WASHINGTON—The U.S. Senate is taking another shot at regulating the crypto industry with a new bill that would place stringent anti-money laundering (AML) requirements on decentralized finance (DeFi) protocols.
The bipartisan bill, the Crypto-Asset National Security Enhancement Act of 2023, would require DeFi protocols to impose bank-like controls on their user base, according to a description of the bill reviewed by CoinDesk.
The bill intends “to fight the rise in crypto-facilitated crime and close off avenues for the evasion of money laundering and sanctions measures that are critical to our national security,” the briefing doc reads.
‘Harder to Regulate’
“DeFi protocols are financial applications that allow anyone with a crypto wallet to borrow, lend and trade cryptocurrency via smart contracts,” CoinDesk stated. “They’re harder to regulate than, say centralized companies such as Coinbase, because they operate directly on permissionless blockchains.

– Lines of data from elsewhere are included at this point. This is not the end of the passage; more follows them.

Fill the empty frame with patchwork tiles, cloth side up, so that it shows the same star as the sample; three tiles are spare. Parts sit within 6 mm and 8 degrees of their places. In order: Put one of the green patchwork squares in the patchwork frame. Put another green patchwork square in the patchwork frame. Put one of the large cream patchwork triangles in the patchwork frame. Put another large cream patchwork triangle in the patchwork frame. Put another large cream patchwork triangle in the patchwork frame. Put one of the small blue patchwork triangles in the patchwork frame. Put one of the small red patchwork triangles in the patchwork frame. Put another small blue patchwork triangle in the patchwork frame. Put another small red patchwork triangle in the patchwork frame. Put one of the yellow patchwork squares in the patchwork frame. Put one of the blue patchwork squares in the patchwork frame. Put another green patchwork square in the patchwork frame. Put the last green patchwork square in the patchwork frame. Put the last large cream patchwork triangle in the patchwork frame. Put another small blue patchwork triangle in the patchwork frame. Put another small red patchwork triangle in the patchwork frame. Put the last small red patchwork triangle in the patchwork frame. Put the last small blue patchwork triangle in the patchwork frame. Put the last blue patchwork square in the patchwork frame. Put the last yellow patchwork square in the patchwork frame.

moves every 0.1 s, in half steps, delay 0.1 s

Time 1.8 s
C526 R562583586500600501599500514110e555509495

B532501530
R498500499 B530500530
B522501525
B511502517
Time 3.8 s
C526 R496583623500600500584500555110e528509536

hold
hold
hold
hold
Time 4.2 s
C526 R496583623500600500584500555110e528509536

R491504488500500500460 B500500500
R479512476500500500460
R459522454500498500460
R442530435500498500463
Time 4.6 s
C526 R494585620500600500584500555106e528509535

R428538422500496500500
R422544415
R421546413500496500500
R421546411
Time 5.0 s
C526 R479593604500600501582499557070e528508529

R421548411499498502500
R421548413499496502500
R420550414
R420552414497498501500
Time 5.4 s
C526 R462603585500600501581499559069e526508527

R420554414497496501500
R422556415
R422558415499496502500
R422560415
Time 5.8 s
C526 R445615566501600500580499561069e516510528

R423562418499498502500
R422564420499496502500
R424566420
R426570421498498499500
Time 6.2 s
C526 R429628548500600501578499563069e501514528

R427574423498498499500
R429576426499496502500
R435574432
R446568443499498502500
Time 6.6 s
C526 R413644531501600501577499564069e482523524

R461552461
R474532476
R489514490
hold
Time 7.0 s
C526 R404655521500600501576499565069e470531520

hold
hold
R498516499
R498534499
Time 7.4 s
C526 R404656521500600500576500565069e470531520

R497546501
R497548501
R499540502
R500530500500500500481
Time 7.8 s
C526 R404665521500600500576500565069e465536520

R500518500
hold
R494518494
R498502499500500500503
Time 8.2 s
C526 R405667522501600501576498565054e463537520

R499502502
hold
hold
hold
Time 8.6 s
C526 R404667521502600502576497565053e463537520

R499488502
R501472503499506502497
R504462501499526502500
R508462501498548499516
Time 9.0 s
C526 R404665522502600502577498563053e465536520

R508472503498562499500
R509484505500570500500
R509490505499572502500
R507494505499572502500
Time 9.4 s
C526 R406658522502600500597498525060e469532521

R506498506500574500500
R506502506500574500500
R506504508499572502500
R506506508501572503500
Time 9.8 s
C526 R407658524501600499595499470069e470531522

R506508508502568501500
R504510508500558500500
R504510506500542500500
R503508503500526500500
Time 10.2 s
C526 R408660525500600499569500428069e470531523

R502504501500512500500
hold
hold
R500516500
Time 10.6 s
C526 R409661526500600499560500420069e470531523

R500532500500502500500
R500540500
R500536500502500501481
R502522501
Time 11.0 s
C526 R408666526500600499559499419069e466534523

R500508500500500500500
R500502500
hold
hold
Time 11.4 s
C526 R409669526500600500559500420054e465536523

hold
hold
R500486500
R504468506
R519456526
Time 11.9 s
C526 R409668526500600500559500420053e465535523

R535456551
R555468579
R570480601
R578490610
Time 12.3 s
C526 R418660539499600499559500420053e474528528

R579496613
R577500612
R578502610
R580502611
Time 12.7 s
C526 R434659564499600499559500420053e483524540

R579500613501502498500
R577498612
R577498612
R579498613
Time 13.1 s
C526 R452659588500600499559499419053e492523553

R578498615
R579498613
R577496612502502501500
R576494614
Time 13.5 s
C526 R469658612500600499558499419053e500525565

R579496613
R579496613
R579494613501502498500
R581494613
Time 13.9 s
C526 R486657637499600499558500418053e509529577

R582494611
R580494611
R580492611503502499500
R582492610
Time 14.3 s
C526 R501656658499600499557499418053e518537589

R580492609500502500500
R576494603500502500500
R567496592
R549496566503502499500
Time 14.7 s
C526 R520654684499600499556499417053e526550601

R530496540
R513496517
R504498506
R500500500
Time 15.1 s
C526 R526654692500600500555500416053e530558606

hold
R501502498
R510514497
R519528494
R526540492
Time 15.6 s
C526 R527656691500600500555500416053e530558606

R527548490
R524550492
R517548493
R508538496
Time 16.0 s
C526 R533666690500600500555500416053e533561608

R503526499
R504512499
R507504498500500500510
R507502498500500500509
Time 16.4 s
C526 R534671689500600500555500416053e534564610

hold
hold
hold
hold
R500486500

“The bill envisions sidestepping these issues by placing requirements on ‘anyone who controls a DeFi protocol or makes available an application to use the protocol,’ likely a reference to groups who build user-friendly frontends for protocols’ otherwise cumbersome smart contracts, as Uniswap Labs does for Ethereum’s top decentralized exchange,” CoinDesk continued.
The briefing doc further notes, “If nobody controls a DeFi protocol, then—as a backstop—anyone who invests more than $25 million in developing the protocol will be responsible for these obligations.”